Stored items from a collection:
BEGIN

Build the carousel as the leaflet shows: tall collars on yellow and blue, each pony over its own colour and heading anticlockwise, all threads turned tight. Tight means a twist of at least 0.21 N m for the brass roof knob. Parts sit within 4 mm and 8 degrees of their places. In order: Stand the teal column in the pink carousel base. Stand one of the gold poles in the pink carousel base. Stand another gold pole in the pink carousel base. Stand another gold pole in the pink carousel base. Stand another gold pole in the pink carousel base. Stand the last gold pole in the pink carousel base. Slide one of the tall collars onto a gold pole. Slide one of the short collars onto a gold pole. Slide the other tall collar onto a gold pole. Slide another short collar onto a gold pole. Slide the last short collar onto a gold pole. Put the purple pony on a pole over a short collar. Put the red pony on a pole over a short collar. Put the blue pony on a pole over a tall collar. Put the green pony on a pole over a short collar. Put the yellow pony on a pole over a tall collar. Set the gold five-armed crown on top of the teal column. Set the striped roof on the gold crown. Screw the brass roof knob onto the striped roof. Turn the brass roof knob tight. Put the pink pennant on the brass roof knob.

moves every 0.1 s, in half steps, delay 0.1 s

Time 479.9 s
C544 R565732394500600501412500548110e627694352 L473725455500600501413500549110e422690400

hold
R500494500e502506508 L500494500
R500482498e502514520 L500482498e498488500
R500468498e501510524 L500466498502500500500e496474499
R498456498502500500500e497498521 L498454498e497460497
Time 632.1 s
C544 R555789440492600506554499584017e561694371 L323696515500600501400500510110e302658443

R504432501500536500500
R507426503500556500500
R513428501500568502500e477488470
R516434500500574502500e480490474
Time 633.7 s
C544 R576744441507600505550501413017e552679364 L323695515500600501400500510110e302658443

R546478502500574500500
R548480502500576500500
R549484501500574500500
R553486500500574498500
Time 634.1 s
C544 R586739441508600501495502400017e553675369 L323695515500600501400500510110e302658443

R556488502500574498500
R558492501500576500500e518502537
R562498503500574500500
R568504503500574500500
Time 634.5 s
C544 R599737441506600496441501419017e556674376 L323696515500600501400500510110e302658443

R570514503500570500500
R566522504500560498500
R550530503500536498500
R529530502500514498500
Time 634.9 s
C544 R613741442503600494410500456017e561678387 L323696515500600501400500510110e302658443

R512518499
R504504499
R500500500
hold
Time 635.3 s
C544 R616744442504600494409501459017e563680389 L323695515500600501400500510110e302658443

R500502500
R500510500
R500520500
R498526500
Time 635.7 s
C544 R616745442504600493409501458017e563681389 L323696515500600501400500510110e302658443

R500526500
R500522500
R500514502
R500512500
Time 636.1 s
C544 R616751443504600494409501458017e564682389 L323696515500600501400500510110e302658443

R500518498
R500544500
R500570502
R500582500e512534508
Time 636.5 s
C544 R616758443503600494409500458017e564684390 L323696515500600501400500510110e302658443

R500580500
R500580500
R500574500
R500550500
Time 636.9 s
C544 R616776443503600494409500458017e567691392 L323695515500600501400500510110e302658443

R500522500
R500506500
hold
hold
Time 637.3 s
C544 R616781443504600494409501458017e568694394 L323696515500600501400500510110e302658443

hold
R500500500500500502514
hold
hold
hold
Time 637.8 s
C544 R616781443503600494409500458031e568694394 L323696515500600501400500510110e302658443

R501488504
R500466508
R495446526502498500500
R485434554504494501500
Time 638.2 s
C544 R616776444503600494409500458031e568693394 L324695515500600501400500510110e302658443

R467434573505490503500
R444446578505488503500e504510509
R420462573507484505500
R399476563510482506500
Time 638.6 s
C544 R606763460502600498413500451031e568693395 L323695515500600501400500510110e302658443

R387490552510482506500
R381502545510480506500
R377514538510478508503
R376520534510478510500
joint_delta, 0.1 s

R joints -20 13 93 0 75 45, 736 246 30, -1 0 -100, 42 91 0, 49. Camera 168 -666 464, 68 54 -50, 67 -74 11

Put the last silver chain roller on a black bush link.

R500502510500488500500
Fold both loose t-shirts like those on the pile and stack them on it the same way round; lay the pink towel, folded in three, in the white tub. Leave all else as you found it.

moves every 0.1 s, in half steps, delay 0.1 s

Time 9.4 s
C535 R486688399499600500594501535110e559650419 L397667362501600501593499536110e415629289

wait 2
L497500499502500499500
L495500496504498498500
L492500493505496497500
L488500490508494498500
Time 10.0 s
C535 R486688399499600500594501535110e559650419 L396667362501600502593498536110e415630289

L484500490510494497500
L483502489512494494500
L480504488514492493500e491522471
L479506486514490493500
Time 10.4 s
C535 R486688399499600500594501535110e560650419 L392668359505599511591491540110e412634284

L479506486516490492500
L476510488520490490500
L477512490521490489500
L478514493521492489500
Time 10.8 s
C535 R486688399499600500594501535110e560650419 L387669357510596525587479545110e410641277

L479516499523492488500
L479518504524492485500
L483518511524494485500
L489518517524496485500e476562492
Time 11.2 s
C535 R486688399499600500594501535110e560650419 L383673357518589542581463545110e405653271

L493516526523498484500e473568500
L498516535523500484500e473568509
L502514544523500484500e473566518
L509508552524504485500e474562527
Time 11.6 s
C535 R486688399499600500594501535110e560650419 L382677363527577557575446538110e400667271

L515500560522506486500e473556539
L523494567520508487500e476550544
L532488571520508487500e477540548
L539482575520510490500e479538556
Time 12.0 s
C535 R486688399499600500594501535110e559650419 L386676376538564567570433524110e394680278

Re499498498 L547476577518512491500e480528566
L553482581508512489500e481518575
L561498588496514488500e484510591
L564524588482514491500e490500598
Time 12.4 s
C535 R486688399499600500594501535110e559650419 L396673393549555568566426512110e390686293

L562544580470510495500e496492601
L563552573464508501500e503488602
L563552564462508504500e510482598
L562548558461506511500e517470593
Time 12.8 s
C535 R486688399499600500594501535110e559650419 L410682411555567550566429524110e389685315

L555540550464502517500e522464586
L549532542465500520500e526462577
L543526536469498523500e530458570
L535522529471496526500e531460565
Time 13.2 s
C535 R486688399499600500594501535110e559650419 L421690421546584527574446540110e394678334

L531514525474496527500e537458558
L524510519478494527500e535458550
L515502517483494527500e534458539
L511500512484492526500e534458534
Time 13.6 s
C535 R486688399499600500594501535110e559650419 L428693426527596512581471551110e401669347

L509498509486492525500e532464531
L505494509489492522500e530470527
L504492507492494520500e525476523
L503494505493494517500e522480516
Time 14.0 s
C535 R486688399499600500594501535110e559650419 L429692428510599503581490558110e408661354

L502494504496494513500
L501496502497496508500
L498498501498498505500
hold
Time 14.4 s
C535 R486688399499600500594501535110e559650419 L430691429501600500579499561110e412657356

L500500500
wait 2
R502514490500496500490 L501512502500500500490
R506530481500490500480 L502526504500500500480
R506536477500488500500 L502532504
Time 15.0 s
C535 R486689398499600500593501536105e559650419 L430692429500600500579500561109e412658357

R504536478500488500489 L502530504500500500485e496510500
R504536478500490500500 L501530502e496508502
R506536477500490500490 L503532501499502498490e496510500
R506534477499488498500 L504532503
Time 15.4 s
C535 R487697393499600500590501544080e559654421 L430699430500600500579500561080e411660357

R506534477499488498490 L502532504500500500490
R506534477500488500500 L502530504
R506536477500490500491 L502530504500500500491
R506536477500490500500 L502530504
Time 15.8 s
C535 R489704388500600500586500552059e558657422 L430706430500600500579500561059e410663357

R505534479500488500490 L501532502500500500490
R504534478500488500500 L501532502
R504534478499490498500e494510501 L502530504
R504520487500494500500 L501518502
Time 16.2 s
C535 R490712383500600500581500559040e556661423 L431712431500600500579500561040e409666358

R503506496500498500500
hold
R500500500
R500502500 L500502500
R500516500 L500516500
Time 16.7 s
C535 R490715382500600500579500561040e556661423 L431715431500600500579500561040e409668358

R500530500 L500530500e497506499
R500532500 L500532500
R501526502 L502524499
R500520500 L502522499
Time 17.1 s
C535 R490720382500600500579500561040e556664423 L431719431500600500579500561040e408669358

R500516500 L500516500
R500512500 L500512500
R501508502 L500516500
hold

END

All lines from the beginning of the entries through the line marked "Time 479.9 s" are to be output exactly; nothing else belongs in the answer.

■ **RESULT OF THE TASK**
Build the carousel as the leaflet shows: tall collars on yellow and blue, each pony over its own colour and heading anticlockwise, all threads turned tight. Tight means a twist of at least 0.21 N m for the brass roof knob. Parts sit within 4 mm and 8 degrees of their places. In order: Stand the teal column in the pink carousel base. Stand one of the gold poles in the pink carousel base. Stand another gold pole in the pink carousel base. Stand another gold pole in the pink carousel base. Stand another gold pole in the pink carousel base. Stand the last gold pole in the pink carousel base. Slide one of the tall collars onto a gold pole. Slide one of the short collars onto a gold pole. Slide the other tall collar onto a gold pole. Slide another short collar onto a gold pole. Slide the last short collar onto a gold pole. Put the purple pony on a pole over a short collar. Put the red pony on a pole over a short collar. Put the blue pony on a pole over a tall collar. Put the green pony on a pole over a short collar. Put the yellow pony on a pole over a tall collar. Set the gold five-armed crown on top of the teal column. Set the striped roof on the gold crown. Screw the brass roof knob onto the striped roof. Turn the brass roof knob tight. Put the pink pennant on the brass roof knob.

moves every 0.1 s, in half steps, delay 0.1 s

Time 479.9 s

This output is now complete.